Glen Urquhart School takes pride in the traditions and special events that stem from its founding philosophy and heritage.
“Urquhart” was a place name in ancient Scotland. The founding Urquhart was Conacher Ach Mohr, who slew a great boar, thus ridding Urquhart of a terrible menace. At the 1982 dedication of the School’s new campus, the Laird of Clan Urquhart, Scottish Chief Kenneth Trist Urquhart, gave his formal permission for the School to use the name Urquhart, and with it, the tartan, the motto, the battle cry, and the ancient boar’s head crest. These traditions provided the young school with an ancient and colorful history.
There are several versions of the Urquhart tartan; the School uses the modern one, which is a navy blue and dark green field with one red, two black, and two white stripes. The tartan, in the form of ties and sashes, is worn by our eighth graders on special occasions, like graduation. The School colors are gray and green and were inspired by the sight of present day Castle Urquhart on Loch Ness. The remains of its tall stone tower, assorted walls, and foundations are surrounded by soft green plants. This gray and green expanse, silhouetted against the blue of lake and sky, prompted the school colors of gray and green: gray for the castle's hand-dressed, hand-placed stones, and green for the natural world around them.
Below is a list of the major events and traditions as they occur during the school year.
Grand Friends' Day
Grand Friends' Day, held in the fall, is an opportunity for all students to share their school experience with extended family and friends. The majority of our students invite a grandparent. If a grandparent is not available, we welcome your child’s special adult friend, such as an extended family member, a neighbor, past teacher, or parent. This day includes a variety of sharing activities, including a morning coffee, classroom visits, and a musical performance. Each student is encouraged to invite at least one grand friend to enjoy this special day. Eighth grade students do not participate in this event; instead, they can use this day to visit secondary schools.
Bread Day takes place on the Tuesday before Thanksgiving as a simple celebration of this culturally prominent and commonly shared food. Families in designated grades are asked to bake or contribute breads from their family heritage. An assembly explores the rich variety of grains that serve as the “staff of life” around the world, focusing on bread as a symbol of world unity and ethnic diversity.
Winter Solstice Assembly
Winter Solstice Assembly celebrates the beginning of the winter season with music, stories, and legends of different cultures.
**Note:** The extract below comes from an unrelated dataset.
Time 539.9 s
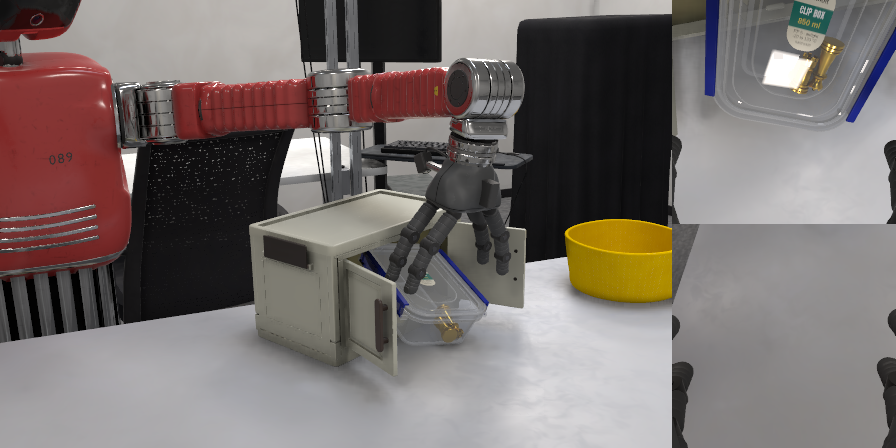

Our Solstice Assembly occurs on the final day before winter break.
May Day is an all-school celebration of spring. Students create flower baskets to share with neighbors, and the eighth graders perform a traditional Maypole Dance.
Evening with the Graduates
Evening with the Graduates occurs the night before graduation. Each eighth grader delivers an original speech about something they have come to believe in deeply. At the end of the evening, the Urquhart tartan and the leadership it symbolizes are passed from the outgoing graduates to the incoming eighth grade in a candlelit ceremony.